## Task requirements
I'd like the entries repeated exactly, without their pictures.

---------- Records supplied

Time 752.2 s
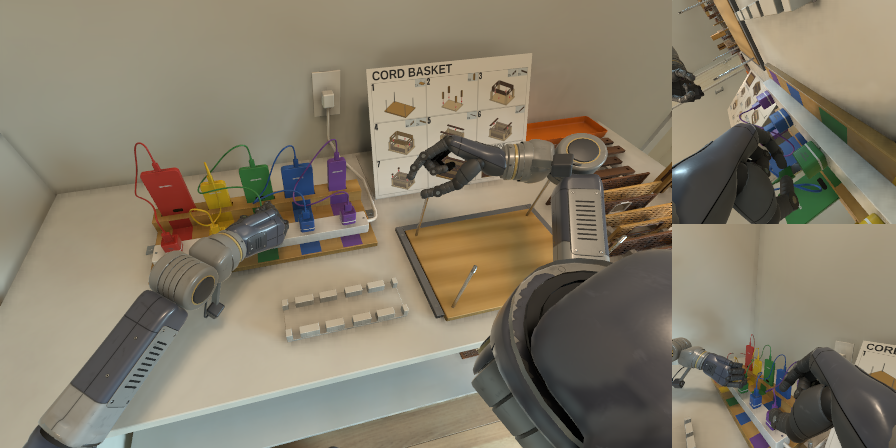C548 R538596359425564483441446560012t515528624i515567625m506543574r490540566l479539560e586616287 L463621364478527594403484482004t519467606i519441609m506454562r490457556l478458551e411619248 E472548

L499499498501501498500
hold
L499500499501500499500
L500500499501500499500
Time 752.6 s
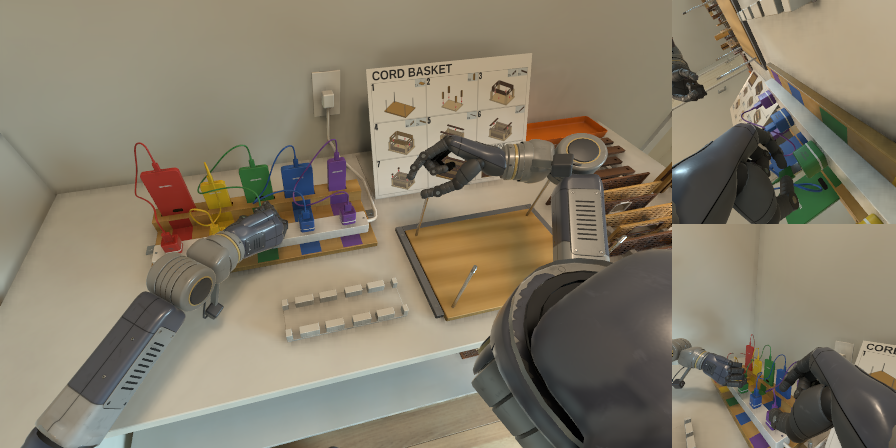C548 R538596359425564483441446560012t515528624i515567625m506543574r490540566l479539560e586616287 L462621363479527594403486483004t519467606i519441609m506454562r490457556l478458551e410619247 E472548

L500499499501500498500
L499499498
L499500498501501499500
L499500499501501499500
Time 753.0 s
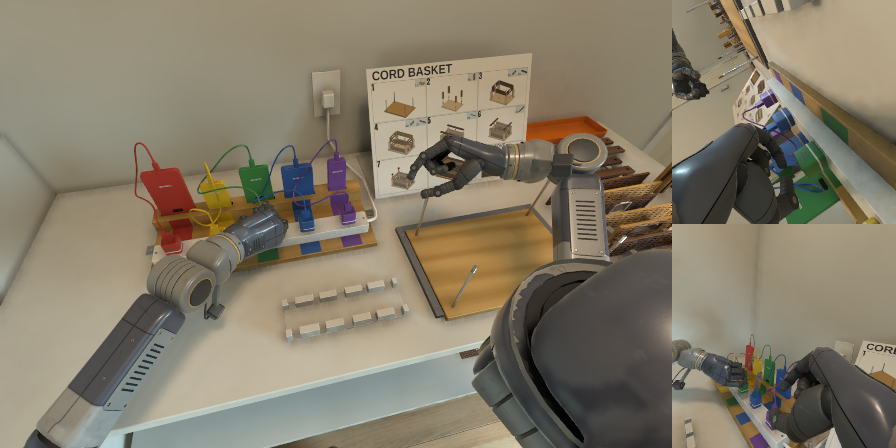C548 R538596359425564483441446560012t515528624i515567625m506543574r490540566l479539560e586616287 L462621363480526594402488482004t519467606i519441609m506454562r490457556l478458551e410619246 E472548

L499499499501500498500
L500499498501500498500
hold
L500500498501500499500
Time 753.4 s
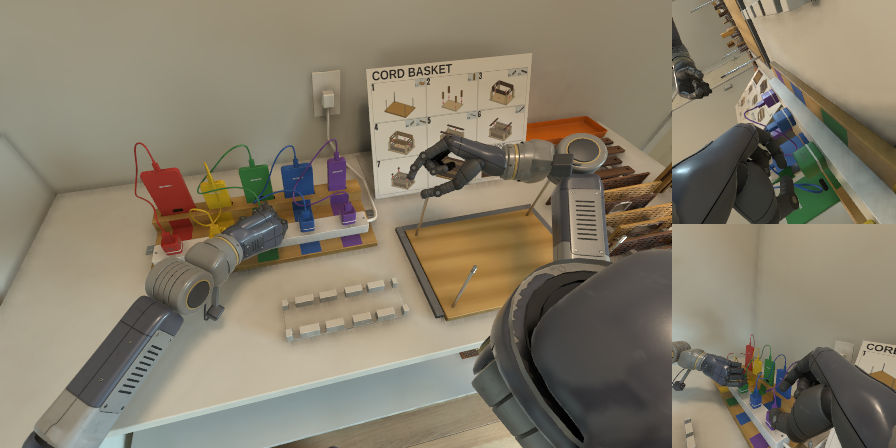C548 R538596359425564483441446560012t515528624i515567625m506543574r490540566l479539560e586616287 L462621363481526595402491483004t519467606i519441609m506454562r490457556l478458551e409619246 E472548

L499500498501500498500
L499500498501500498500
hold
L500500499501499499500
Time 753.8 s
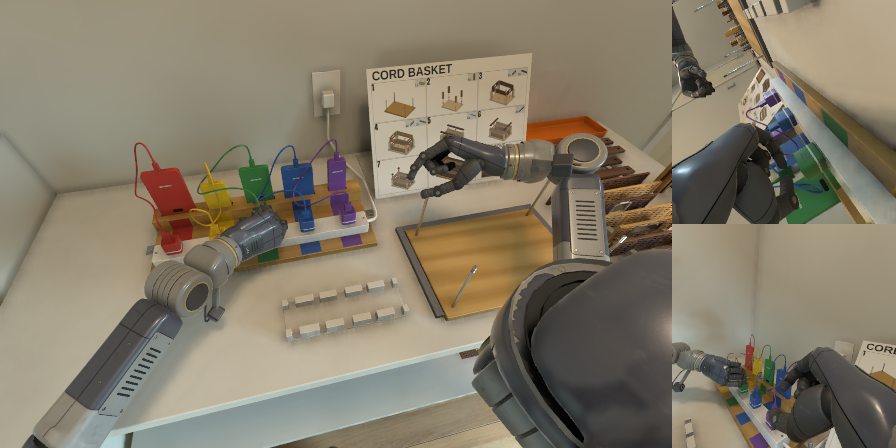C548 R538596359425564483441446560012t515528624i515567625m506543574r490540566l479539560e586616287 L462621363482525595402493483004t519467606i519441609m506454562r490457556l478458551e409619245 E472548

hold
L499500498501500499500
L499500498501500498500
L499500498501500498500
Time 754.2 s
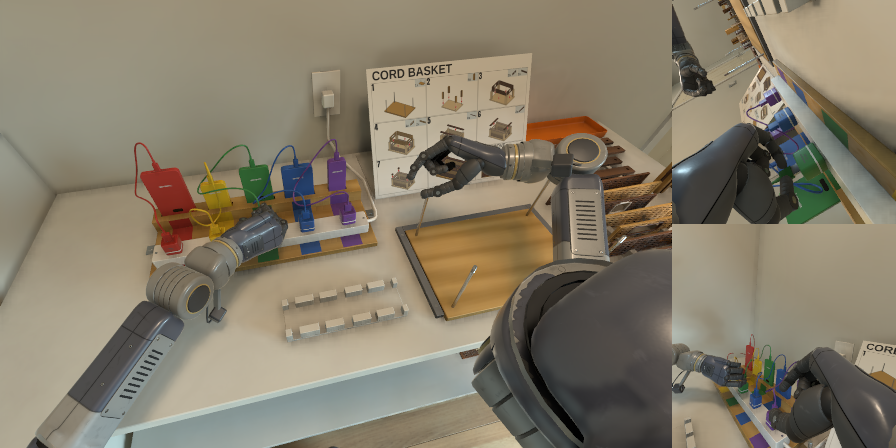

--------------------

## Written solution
Time 752.2 s
C548 R538596359425564483441446560012t515528624i515567625m506543574r490540566l479539560e586616287 L463621364478527594403484482004t519467606i519441609m506454562r490457556l478458551e411619248 E472548

L499499498501501498500
hold
L499500499501500499500
L500500499501500499500
Time 752.6 s
C548 R538596359425564483441446560012t515528624i515567625m506543574r490540566l479539560e586616287 L462621363479527594403486483004t519467606i519441609m506454562r490457556l478458551e410619247 E472548

L500499499501500498500
L499499498
L499500498501501499500
L499500499501501499500
Time 753.0 s
C548 R538596359425564483441446560012t515528624i515567625m506543574r490540566l479539560e586616287 L462621363480526594402488482004t519467606i519441609m506454562r490457556l478458551e410619246 E472548

L499499499501500498500
L500499498501500498500
hold
L500500498501500499500
Time 753.4 s
C548 R538596359425564483441446560012t515528624i515567625m506543574r490540566l479539560e586616287 L462621363481526595402491483004t519467606i519441609m506454562r490457556l478458551e409619246 E472548

L499500498501500498500
L499500498501500498500
hold
L500500499501499499500
Time 753.8 s
C548 R538596359425564483441446560012t515528624i515567625m506543574r490540566l479539560e586616287 L462621363482525595402493483004t519467606i519441609m506454562r490457556l478458551e409619245 E472548

hold
L499500498501500499500
L499500498501500498500
L499500498501500498500
Time 754.2 s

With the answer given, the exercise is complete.